CL: Não. Acho que não é isso. Eu conheço muito bem Moçambique e, quando lá vou, digo muitas vezes que devia servir de vergonha não conseguir ter verbas suficientes para financiar o seu Orçamento de Estado e ter de depender das dádivas estrangeiras. Eu digo isto muitas vezes. Não há mal que o país, a certa altura, caia nessa situação, mas é mau quando não desenvolve políticas suficientes ou adequadas para poder escapar a esta situação.
DW África: A União Europeia é uma instância com legitimidade para apontar o dedo a países como Moçambique, uma vez que a União Europeia também tem países com quadros regulatórios deficientes: Malta, Chipre, Holanda, Portugal, a própria Alemanha é criticada por lavar dinheiro da 'Ndrangheta e Camorra. Portanto, a União Europeia tem essa legitimidade?
CL: Não se deve confundir as coisas. Uma coisa são espaços na União Europeia onde existem determinados regimes fiscais mais favoráveis, como o que acontece com Portugal ou Luxemburgo e Liechtenstein, por exemplo. Outra coisa completamente diferente é estar envolvido em operações financeiras internacionais cuja natureza se aproxima do crime.
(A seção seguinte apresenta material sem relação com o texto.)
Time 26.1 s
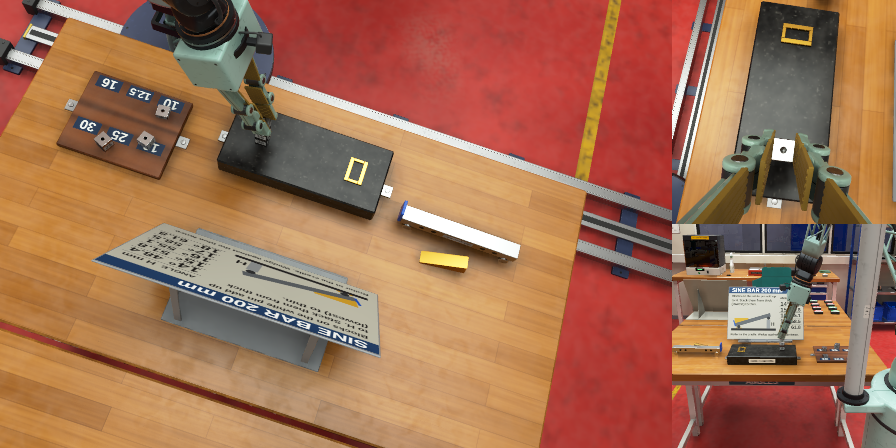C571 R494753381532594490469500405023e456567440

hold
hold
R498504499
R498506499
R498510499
Portanto, quando a Comissão Europeia toma uma decisão destas tem a legitimidade para a tomar por uma razão muito simples: se a Comissão Europeia se dirige a Portugal e diz que é preciso corrigir um certo aspeto do regime fiscal da Madeira, isso é corrigido. Todas estas solicitações foram feitas aos países [na "lista negra], entre os quais Moçambique, mas [não foram corrigidas], pelo menos em grau suficiente. Por isso foi sido tomada essa decisão.